Results also show that  encoding  the match lengths using "unary" codes is very effective for the LZ77/LZSS class of algorithms. Compression is further improved by "folding" the unary codes.  This  solves the LZ77 problem of  encoding the whole  matching string while not assigning longer codes for the lesser matches. The codes are thus "dynamic" according to the size of the string.


Circular Access

A common technique to speed up LZ77 or LZSS compression is to write the symbols in the sliding window using a modular addition operation. Instead of shifting the window LEN characters when a match is found (which is too slow), we just insert to the window position mod N whenever we need to write the new characters, where N is the size of the window. This way, the window acts as a circular array, without ever shifting the characters.

This circular access technique already provides a great speed-up to the basic LZ77 algorithm, and by creating a better search function, the program can perform more efficiently. LZ77 offers excellent compression for binary files, prompting us to improve its performance even more.


Hybrid LZ77 Implementations

In general, data compression programs increase speed as more bytes are compressed (i.e., less I/O is performed) since there are fewer input bytes left to process as well as fewer codewords to write to the output file.

One particular technique in exceeding the limits of the basic LZ77 algorithm is to combine various encoding methods. To improve compression further, output from the LZ77 (LZSS) algorithm is usually passed through a Huffman coder (e.g., in ZIP compression) or arithmetic coding.  With the advent of its “deflate” algorithm ZIP had become and is still the dominant compression system of choice for general purposes.


***


References

1.] J. Ziv and A. Lempel, “A Universal Algorithm for Sequential Data Compression,” IEEE Transactions on Information Theory, May 1977, pp.337-343.

2.] R. N. Williams, “An Extremely Fast Ziv-Lempel Data Compression Algorithm,” Proceedings of the IEEE Data Compression Conference, IEEE Computer Society Press, April 1991, pp. 362-371.


Source Code: 

LZSS.ZIP - includes basic LZ77 (LZSS) coding implementations using linked-list search, as well as a 3-byte hash function with a Boyer-Moore search variant plus second-stage adaptive Huffman coding (Algorithm FGK). If you're a beginner new to LZ77/LZSS, these are the programs to study but you need to complete the "masking" of the lzh and lzhh hash functions in general.


LZGT3A.ZIP - contains simple LZ77/LZSS programs which illustrate that there is another "information" in the transmitted window <position> code, aside from being a mere pointer to the location of the longest string in the sliding window. That "information" refers to the partially matched strings, and clearly demonstrates that LZ77's output strings are of "unbounded" length. In theory, the method improves compression performance of "all LZ77/LZSS algorithms that use a sliding window and output a <position, length> pair of codes." However, decompression speed (the very  hallmark of LZ77 coding) suffers to a large degree due to additional pattern-matching which makes the algorithm a mere theoretical (and empirical) curiosity.

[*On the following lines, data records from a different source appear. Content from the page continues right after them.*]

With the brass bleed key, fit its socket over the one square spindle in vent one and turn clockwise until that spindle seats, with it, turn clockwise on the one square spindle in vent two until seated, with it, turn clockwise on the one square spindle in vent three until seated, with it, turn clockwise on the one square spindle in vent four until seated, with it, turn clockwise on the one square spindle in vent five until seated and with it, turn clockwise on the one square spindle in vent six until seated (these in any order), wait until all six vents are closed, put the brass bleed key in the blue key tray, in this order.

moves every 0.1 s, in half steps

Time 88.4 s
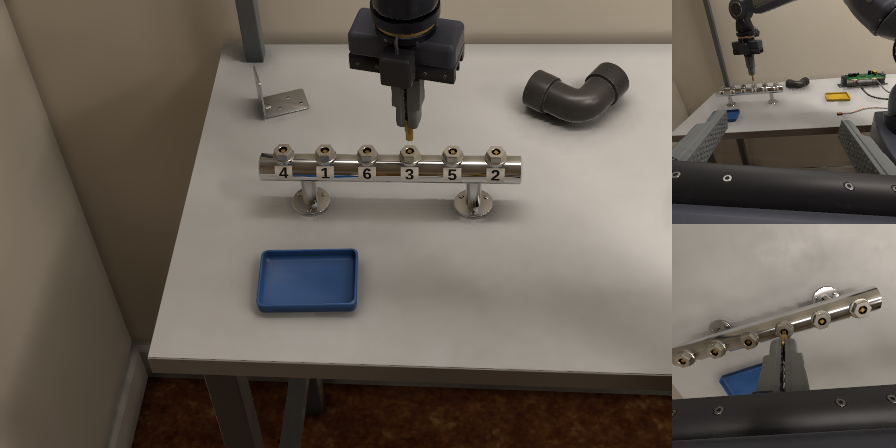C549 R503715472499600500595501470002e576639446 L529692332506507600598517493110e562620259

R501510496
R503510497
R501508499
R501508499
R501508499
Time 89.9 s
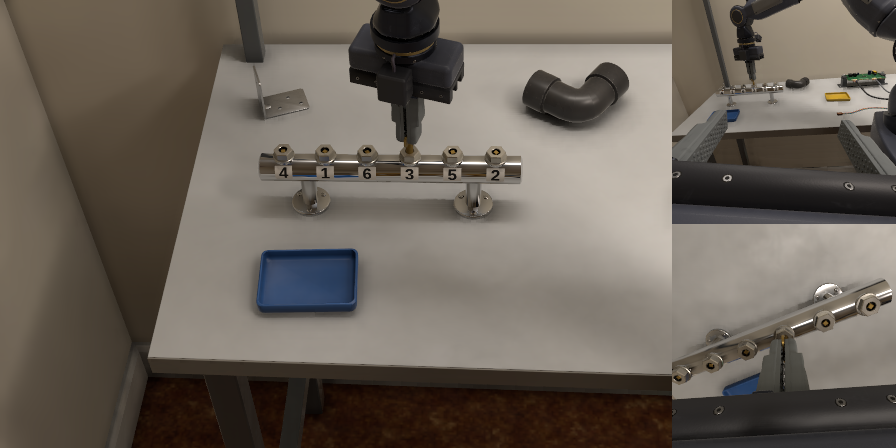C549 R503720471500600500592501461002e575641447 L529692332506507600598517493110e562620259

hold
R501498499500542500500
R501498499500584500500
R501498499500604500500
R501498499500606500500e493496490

The above archive contains the LZGT1.C program. The program was later modified  into LZGT1A.C, which reserves the last <length> code value  for a *perfect* match. Tests on the "BWTS-ed" Calgary  Corpus files show LZGT1A's better performance for *highly-redundant* files like BWT output streams. By unary coding and "folding" the suffix string, we are able to encode the whole string completely. These basic programs are meant to illustrate LZ77's asymptotic performance, and that we can actually encode longer strings by creating larger look-ahead buffers while maintaining, or being able to shorten, the <length> codes.


LZUF22, LZUF55, LZHHF and LZUF622 and LZUF624 are improved versions of my basic LZ77/LZSS compressors. LZUF55 starts with a small window size to limit bitsize of transmitted offsets but does not achieve better compression than LZUF22 as intended. So in LZ77, big window size is king. LZUF62 improves on LZUF22 with settable sliding window size at execution time. LZHHF uses Golomb codes on the match lengths and dynamic Huffman codes on the literals. LZUF622 and LZUF624 are single file coder/decoders.